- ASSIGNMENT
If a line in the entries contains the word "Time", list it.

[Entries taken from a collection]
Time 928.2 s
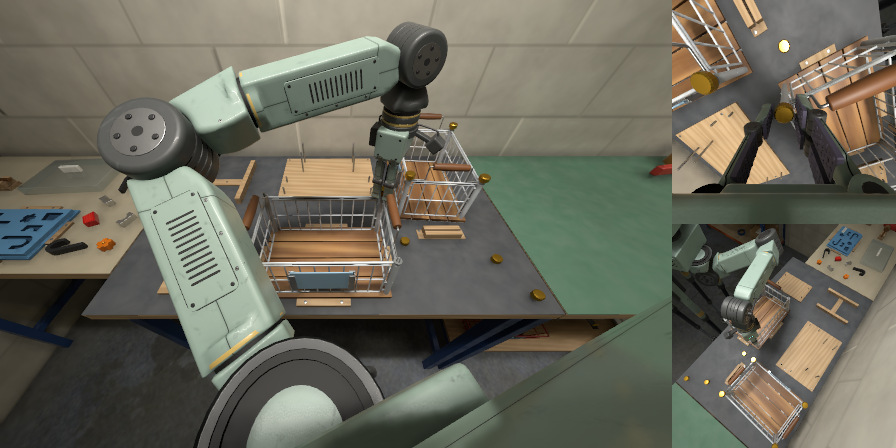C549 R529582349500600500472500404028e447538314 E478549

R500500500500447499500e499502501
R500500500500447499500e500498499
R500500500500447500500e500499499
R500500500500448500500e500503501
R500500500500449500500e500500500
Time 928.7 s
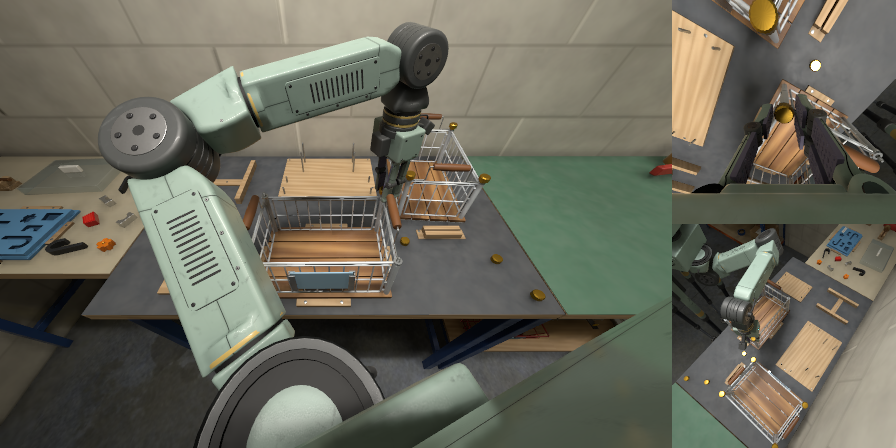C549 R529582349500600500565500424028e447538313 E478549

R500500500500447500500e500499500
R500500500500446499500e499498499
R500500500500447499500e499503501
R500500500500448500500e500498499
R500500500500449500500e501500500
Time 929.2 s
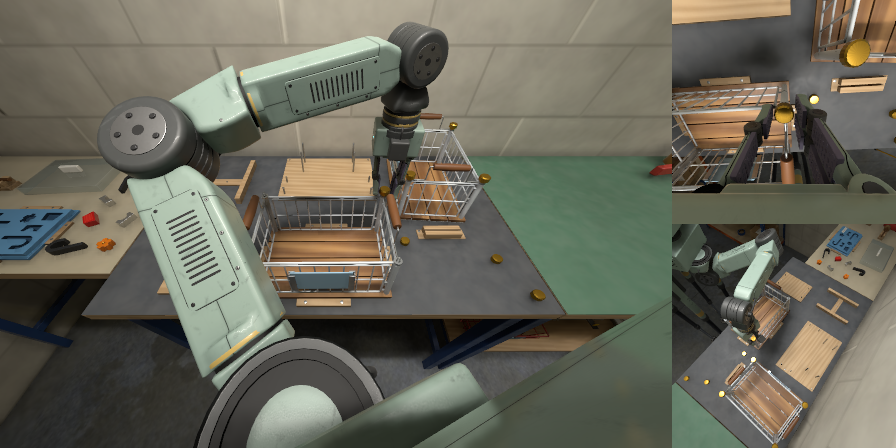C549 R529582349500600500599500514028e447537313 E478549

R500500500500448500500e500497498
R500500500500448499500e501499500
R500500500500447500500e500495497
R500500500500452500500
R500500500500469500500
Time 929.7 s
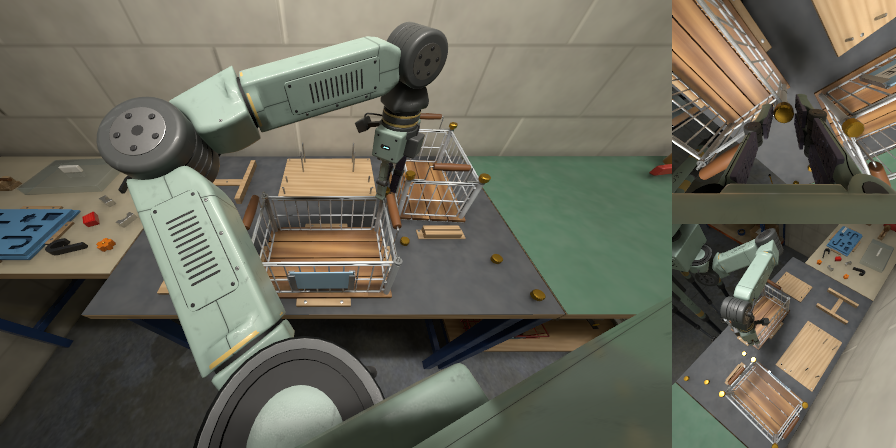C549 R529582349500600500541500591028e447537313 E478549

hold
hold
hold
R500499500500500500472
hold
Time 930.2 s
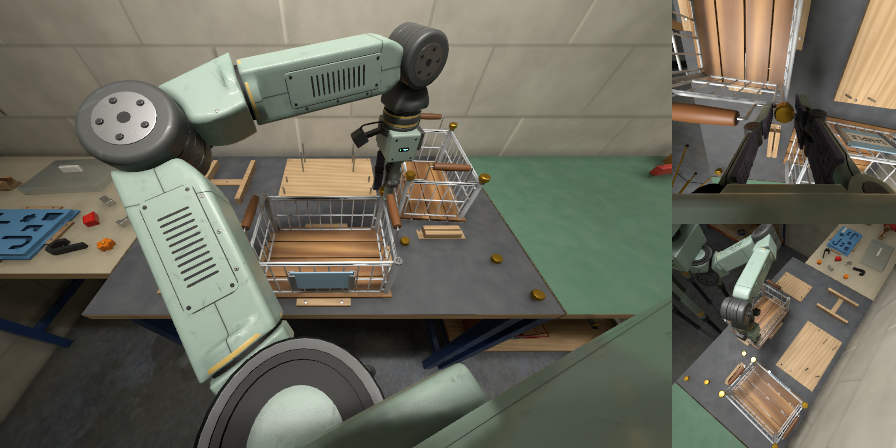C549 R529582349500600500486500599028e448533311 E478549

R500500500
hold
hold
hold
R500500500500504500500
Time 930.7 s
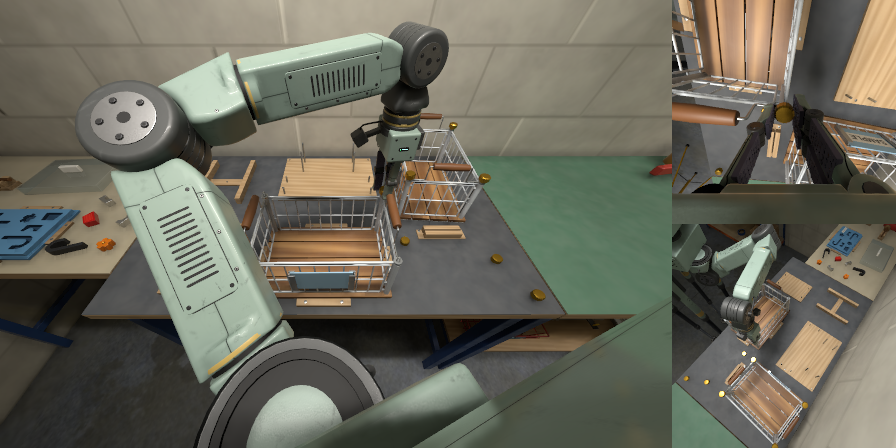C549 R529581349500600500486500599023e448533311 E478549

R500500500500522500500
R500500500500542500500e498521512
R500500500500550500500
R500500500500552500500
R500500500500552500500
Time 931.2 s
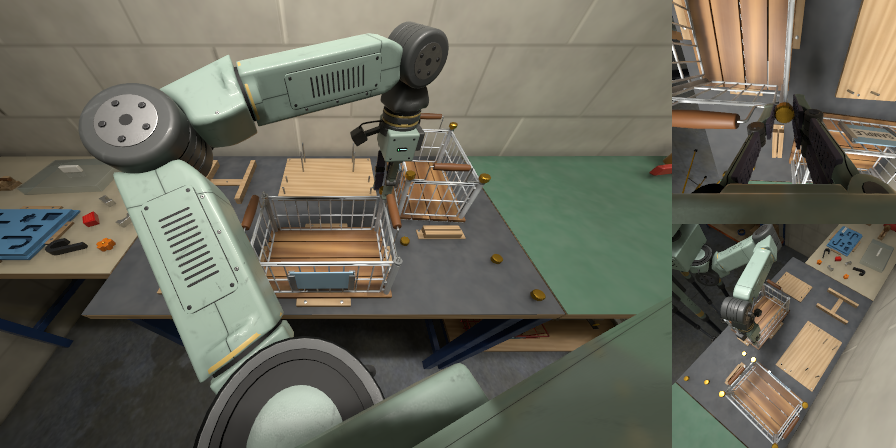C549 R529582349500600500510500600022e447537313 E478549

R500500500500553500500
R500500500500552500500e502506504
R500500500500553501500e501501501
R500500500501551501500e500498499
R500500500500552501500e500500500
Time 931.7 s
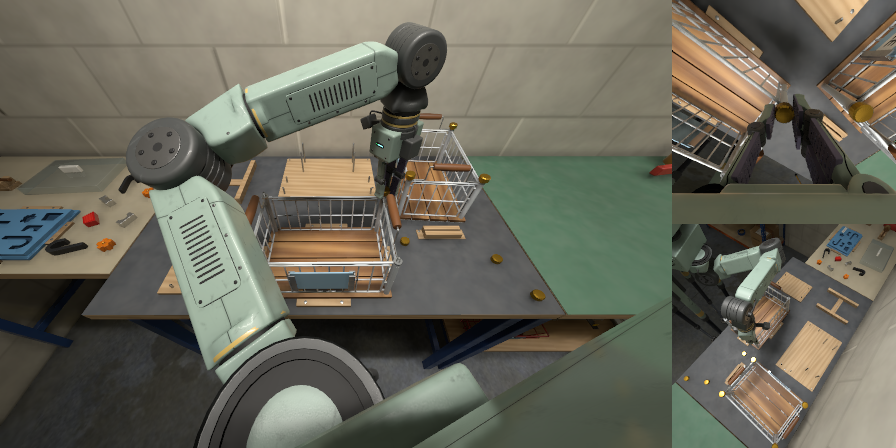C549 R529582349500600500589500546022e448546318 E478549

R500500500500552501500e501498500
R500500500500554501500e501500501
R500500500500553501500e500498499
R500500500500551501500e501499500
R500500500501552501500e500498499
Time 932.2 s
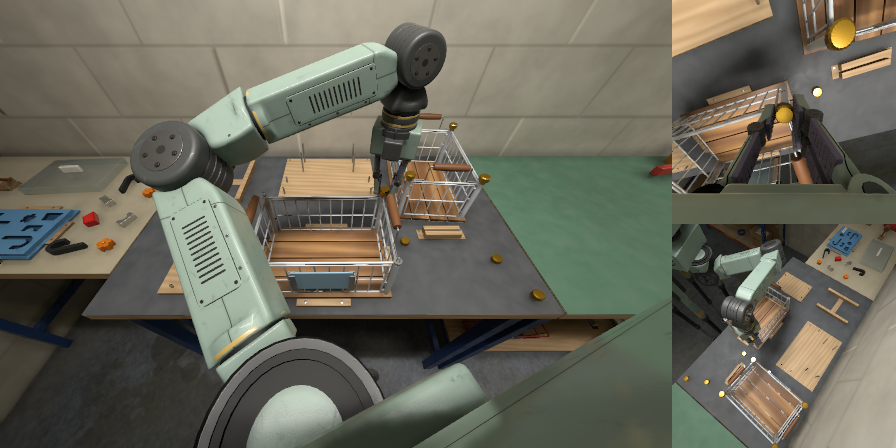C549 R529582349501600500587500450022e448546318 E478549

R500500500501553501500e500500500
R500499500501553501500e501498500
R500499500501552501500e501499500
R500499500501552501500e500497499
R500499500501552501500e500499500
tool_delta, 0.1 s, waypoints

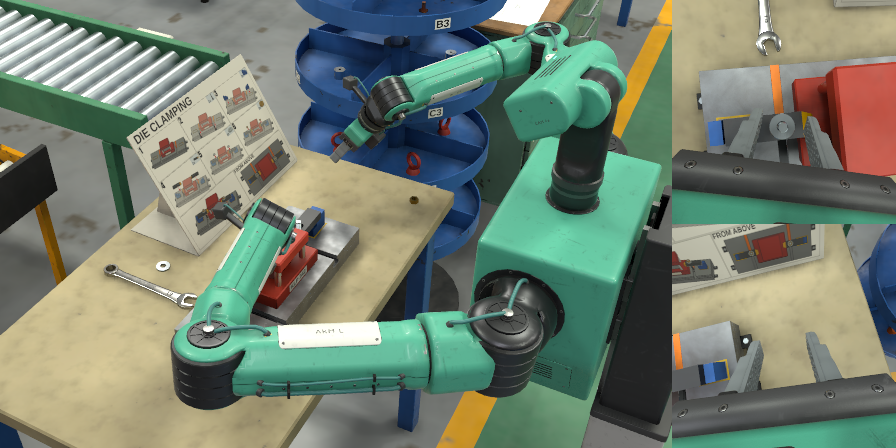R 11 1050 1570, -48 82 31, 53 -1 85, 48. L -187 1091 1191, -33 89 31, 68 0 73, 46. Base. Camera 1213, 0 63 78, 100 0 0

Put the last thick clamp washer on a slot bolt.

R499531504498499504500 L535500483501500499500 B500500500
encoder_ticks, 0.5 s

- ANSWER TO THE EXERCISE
Time 928.2 s
Time 928.7 s
Time 929.2 s
Time 929.7 s
Time 930.2 s
Time 930.7 s
Time 931.2 s
Time 931.7 s
Time 932.2 s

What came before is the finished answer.